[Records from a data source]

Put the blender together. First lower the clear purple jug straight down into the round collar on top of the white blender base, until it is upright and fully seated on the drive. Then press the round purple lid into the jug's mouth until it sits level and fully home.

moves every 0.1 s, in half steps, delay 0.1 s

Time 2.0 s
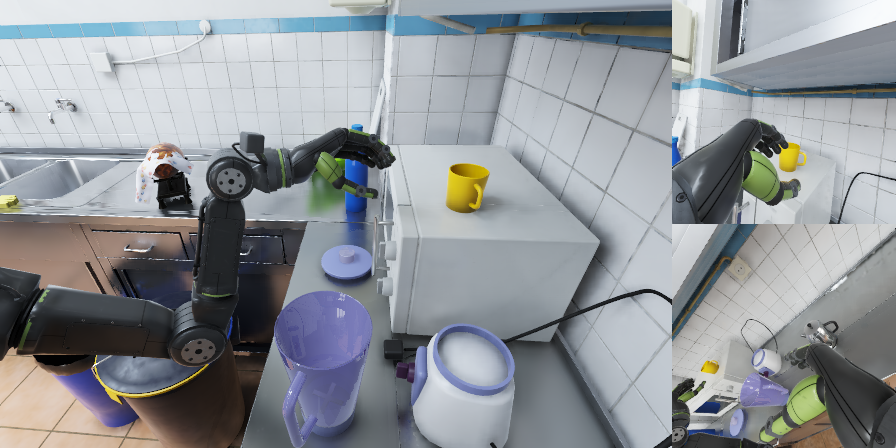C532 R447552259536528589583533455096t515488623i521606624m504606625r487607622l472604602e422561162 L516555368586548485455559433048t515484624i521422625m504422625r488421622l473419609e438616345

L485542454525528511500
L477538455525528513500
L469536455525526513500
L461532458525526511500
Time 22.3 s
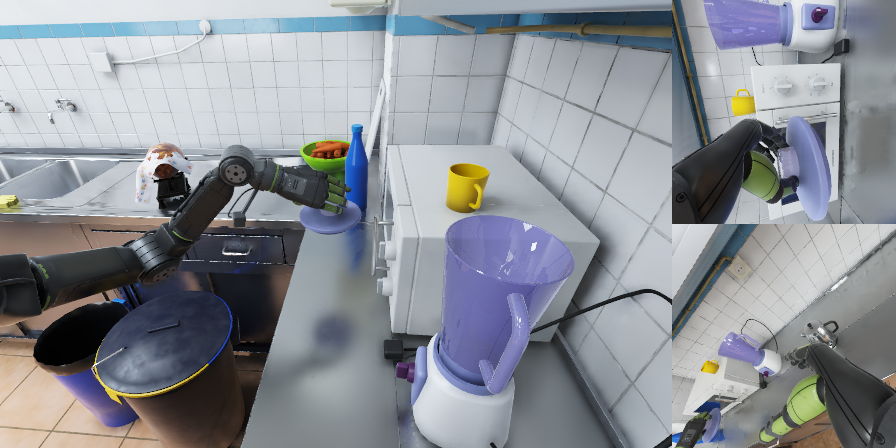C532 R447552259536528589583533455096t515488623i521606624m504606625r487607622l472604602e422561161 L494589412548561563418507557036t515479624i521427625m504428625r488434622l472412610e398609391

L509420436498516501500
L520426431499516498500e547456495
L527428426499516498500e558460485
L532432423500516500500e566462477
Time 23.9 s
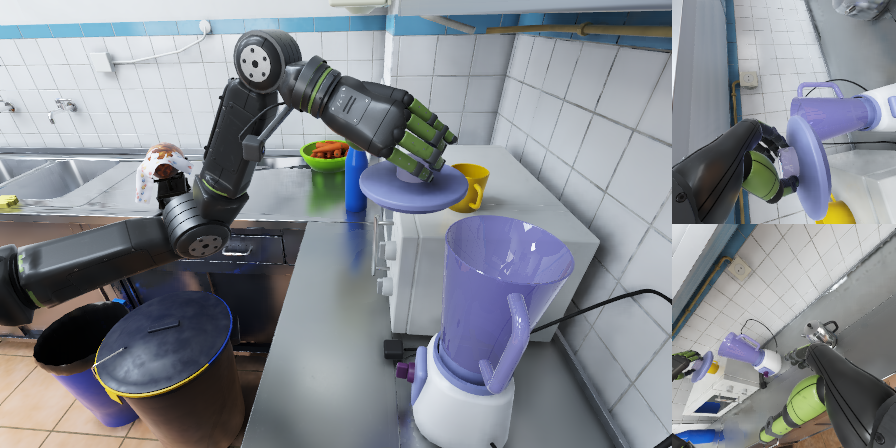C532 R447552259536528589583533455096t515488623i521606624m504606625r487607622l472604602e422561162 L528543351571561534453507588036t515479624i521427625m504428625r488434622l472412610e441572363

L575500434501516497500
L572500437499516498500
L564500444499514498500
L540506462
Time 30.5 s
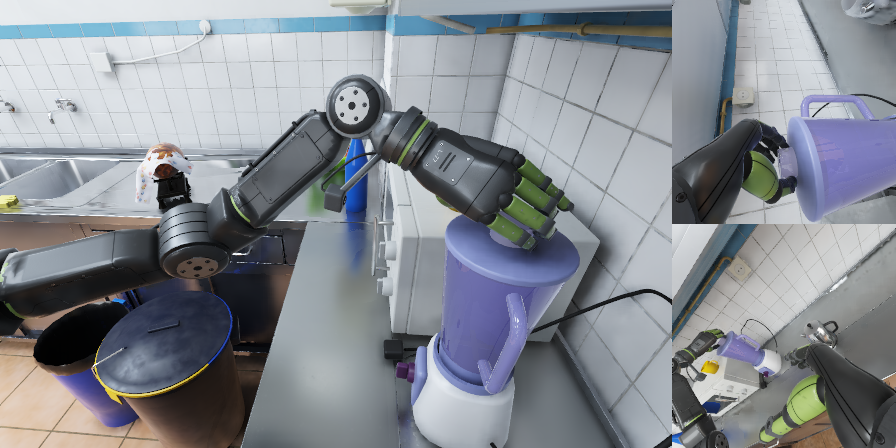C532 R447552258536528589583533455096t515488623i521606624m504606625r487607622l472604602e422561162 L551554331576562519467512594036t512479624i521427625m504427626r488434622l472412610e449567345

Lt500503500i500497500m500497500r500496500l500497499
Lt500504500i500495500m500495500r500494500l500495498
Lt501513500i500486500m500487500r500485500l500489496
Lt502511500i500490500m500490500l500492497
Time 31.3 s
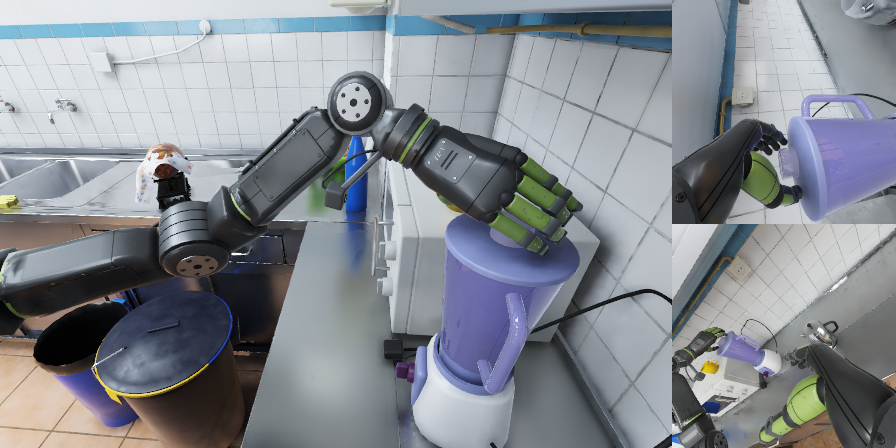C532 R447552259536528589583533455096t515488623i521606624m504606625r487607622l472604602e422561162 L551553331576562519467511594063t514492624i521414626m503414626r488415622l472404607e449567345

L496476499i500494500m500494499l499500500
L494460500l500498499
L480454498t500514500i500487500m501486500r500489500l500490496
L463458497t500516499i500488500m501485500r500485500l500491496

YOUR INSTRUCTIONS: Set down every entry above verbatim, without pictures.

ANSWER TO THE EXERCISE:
Put the blender together. First lower the clear purple jug straight down into the round collar on top of the white blender base, until it is upright and fully seated on the drive. Then press the round purple lid into the jug's mouth until it sits level and fully home.

moves every 0.1 s, in half steps, delay 0.1 s

Time 2.0 s
C532 R447552259536528589583533455096t515488623i521606624m504606625r487607622l472604602e422561162 L516555368586548485455559433048t515484624i521422625m504422625r488421622l473419609e438616345

L485542454525528511500
L477538455525528513500
L469536455525526513500
L461532458525526511500
Time 22.3 s
C532 R447552259536528589583533455096t515488623i521606624m504606625r487607622l472604602e422561161 L494589412548561563418507557036t515479624i521427625m504428625r488434622l472412610e398609391

L509420436498516501500
L520426431499516498500e547456495
L527428426499516498500e558460485
L532432423500516500500e566462477
Time 23.9 s
C532 R447552259536528589583533455096t515488623i521606624m504606625r487607622l472604602e422561162 L528543351571561534453507588036t515479624i521427625m504428625r488434622l472412610e441572363

L575500434501516497500
L572500437499516498500
L564500444499514498500
L540506462
Time 30.5 s
C532 R447552258536528589583533455096t515488623i521606624m504606625r487607622l472604602e422561162 L551554331576562519467512594036t512479624i521427625m504427626r488434622l472412610e449567345

Lt500503500i500497500m500497500r500496500l500497499
Lt500504500i500495500m500495500r500494500l500495498
Lt501513500i500486500m500487500r500485500l500489496
Lt502511500i500490500m500490500l500492497
Time 31.3 s
C532 R447552259536528589583533455096t515488623i521606624m504606625r487607622l472604602e422561162 L551553331576562519467511594063t514492624i521414626m503414626r488415622l472404607e449567345

L496476499i500494500m500494499l499500500
L494460500l500498499
L480454498t500514500i500487500m501486500r500489500l500490496
L463458497t500516499i500488500m501485500r500485500l500491496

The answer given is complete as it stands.